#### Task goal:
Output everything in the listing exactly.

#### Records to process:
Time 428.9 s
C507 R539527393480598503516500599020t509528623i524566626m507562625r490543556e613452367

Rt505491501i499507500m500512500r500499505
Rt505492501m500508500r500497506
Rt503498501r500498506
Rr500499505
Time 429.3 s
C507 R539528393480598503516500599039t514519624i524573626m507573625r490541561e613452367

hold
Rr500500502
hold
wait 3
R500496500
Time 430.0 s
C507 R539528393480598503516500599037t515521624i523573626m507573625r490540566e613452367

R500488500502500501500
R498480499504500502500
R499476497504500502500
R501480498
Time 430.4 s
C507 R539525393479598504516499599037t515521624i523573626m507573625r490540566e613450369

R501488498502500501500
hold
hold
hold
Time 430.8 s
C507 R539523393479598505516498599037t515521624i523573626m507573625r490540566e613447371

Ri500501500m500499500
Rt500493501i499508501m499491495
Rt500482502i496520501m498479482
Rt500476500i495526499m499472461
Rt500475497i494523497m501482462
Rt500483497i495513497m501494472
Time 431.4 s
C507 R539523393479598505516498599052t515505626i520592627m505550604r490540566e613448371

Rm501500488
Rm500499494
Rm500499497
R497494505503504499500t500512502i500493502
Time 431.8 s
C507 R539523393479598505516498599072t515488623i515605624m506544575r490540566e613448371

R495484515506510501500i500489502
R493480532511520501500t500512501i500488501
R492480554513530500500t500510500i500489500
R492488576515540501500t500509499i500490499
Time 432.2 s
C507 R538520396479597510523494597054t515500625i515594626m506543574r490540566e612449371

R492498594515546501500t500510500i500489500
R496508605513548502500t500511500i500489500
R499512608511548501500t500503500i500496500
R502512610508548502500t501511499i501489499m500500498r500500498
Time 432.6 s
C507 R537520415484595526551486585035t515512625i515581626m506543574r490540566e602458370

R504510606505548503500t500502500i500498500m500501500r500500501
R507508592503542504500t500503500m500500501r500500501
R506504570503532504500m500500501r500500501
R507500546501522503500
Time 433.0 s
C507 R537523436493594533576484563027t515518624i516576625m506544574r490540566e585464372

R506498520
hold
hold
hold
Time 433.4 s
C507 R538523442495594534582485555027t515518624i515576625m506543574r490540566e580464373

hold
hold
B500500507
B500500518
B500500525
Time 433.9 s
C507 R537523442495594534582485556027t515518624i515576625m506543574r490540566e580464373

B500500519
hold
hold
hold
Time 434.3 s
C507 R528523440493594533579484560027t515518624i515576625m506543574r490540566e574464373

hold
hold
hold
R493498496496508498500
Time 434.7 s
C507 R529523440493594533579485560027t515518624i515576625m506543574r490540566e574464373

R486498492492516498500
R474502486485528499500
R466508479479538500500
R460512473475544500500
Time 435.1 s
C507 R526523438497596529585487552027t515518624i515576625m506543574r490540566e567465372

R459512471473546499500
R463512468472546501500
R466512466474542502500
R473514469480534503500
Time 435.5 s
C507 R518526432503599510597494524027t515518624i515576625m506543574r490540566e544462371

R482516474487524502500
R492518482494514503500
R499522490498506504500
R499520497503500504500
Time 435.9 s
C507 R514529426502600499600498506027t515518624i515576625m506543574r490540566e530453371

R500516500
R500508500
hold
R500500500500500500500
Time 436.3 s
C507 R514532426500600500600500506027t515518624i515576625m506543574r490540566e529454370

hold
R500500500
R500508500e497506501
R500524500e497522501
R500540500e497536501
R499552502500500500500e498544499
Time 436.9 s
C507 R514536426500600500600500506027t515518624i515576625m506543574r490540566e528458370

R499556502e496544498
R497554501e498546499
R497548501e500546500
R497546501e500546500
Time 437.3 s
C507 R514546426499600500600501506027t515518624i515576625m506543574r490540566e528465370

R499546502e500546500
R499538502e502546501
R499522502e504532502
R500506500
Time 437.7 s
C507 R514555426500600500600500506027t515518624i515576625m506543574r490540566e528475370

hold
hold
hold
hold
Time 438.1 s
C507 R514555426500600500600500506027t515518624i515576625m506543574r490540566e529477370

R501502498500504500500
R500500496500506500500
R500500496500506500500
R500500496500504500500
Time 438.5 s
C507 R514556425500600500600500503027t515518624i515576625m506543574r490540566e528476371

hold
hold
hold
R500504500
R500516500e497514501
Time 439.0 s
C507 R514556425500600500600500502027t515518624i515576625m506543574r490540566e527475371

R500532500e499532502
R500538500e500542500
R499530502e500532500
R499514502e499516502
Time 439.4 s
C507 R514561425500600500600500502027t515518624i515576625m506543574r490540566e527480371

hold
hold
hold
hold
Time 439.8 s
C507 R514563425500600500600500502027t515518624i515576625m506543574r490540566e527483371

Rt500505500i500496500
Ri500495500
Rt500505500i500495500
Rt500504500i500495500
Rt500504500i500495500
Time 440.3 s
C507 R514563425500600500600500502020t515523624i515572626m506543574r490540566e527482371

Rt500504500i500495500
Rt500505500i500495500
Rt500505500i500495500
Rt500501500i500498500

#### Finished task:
Time 428.9 s
C507 R539527393480598503516500599020t509528623i524566626m507562625r490543556e613452367

Rt505491501i499507500m500512500r500499505
Rt505492501m500508500r500497506
Rt503498501r500498506
Rr500499505
Time 429.3 s
C507 R539528393480598503516500599039t514519624i524573626m507573625r490541561e613452367

hold
Rr500500502
hold
wait 3
R500496500
Time 430.0 s
C507 R539528393480598503516500599037t515521624i523573626m507573625r490540566e613452367

R500488500502500501500
R498480499504500502500
R499476497504500502500
R501480498
Time 430.4 s
C507 R539525393479598504516499599037t515521624i523573626m507573625r490540566e613450369

R501488498502500501500
hold
hold
hold
Time 430.8 s
C507 R539523393479598505516498599037t515521624i523573626m507573625r490540566e613447371

Ri500501500m500499500
Rt500493501i499508501m499491495
Rt500482502i496520501m498479482
Rt500476500i495526499m499472461
Rt500475497i494523497m501482462
Rt500483497i495513497m501494472
Time 431.4 s
C507 R539523393479598505516498599052t515505626i520592627m505550604r490540566e613448371

Rm501500488
Rm500499494
Rm500499497
R497494505503504499500t500512502i500493502
Time 431.8 s
C507 R539523393479598505516498599072t515488623i515605624m506544575r490540566e613448371

R495484515506510501500i500489502
R493480532511520501500t500512501i500488501
R492480554513530500500t500510500i500489500
R492488576515540501500t500509499i500490499
Time 432.2 s
C507 R538520396479597510523494597054t515500625i515594626m506543574r490540566e612449371

R492498594515546501500t500510500i500489500
R496508605513548502500t500511500i500489500
R499512608511548501500t500503500i500496500
R502512610508548502500t501511499i501489499m500500498r500500498
Time 432.6 s
C507 R537520415484595526551486585035t515512625i515581626m506543574r490540566e602458370

R504510606505548503500t500502500i500498500m500501500r500500501
R507508592503542504500t500503500m500500501r500500501
R506504570503532504500m500500501r500500501
R507500546501522503500
Time 433.0 s
C507 R537523436493594533576484563027t515518624i516576625m506544574r490540566e585464372

R506498520
hold
hold
hold
Time 433.4 s
C507 R538523442495594534582485555027t515518624i515576625m506543574r490540566e580464373

hold
hold
B500500507
B500500518
B500500525
Time 433.9 s
C507 R537523442495594534582485556027t515518624i515576625m506543574r490540566e580464373

B500500519
hold
hold
hold
Time 434.3 s
C507 R528523440493594533579484560027t515518624i515576625m506543574r490540566e574464373

hold
hold
hold
R493498496496508498500
Time 434.7 s
C507 R529523440493594533579485560027t515518624i515576625m506543574r490540566e574464373

R486498492492516498500
R474502486485528499500
R466508479479538500500
R460512473475544500500
Time 435.1 s
C507 R526523438497596529585487552027t515518624i515576625m506543574r490540566e567465372

R459512471473546499500
R463512468472546501500
R466512466474542502500
R473514469480534503500
Time 435.5 s
C507 R518526432503599510597494524027t515518624i515576625m506543574r490540566e544462371

R482516474487524502500
R492518482494514503500
R499522490498506504500
R499520497503500504500
Time 435.9 s
C507 R514529426502600499600498506027t515518624i515576625m506543574r490540566e530453371

R500516500
R500508500
hold
R500500500500500500500
Time 436.3 s
C507 R514532426500600500600500506027t515518624i515576625m506543574r490540566e529454370

hold
R500500500
R500508500e497506501
R500524500e497522501
R500540500e497536501
R499552502500500500500e498544499
Time 436.9 s
C507 R514536426500600500600500506027t515518624i515576625m506543574r490540566e528458370

R499556502e496544498
R497554501e498546499
R497548501e500546500
R497546501e500546500
Time 437.3 s
C507 R514546426499600500600501506027t515518624i515576625m506543574r490540566e528465370

R499546502e500546500
R499538502e502546501
R499522502e504532502
R500506500
Time 437.7 s
C507 R514555426500600500600500506027t515518624i515576625m506543574r490540566e528475370

hold
hold
hold
hold
Time 438.1 s
C507 R514555426500600500600500506027t515518624i515576625m506543574r490540566e529477370

R501502498500504500500
R500500496500506500500
R500500496500506500500
R500500496500504500500
Time 438.5 s
C507 R514556425500600500600500503027t515518624i515576625m506543574r490540566e528476371

hold
hold
hold
R500504500
R500516500e497514501
Time 439.0 s
C507 R514556425500600500600500502027t515518624i515576625m506543574r490540566e527475371

R500532500e499532502
R500538500e500542500
R499530502e500532500
R499514502e499516502
Time 439.4 s
C507 R514561425500600500600500502027t515518624i515576625m506543574r490540566e527480371

hold
hold
hold
hold
Time 439.8 s
C507 R514563425500600500600500502027t515518624i515576625m506543574r490540566e527483371

Rt500505500i500496500
Ri500495500
Rt500505500i500495500
Rt500504500i500495500
Rt500504500i500495500
Time 440.3 s
C507 R514563425500600500600500502020t515523624i515572626m506543574r490540566e527482371

Rt500504500i500495500
Rt500505500i500495500
Rt500505500i500495500
Rt500501500i500498500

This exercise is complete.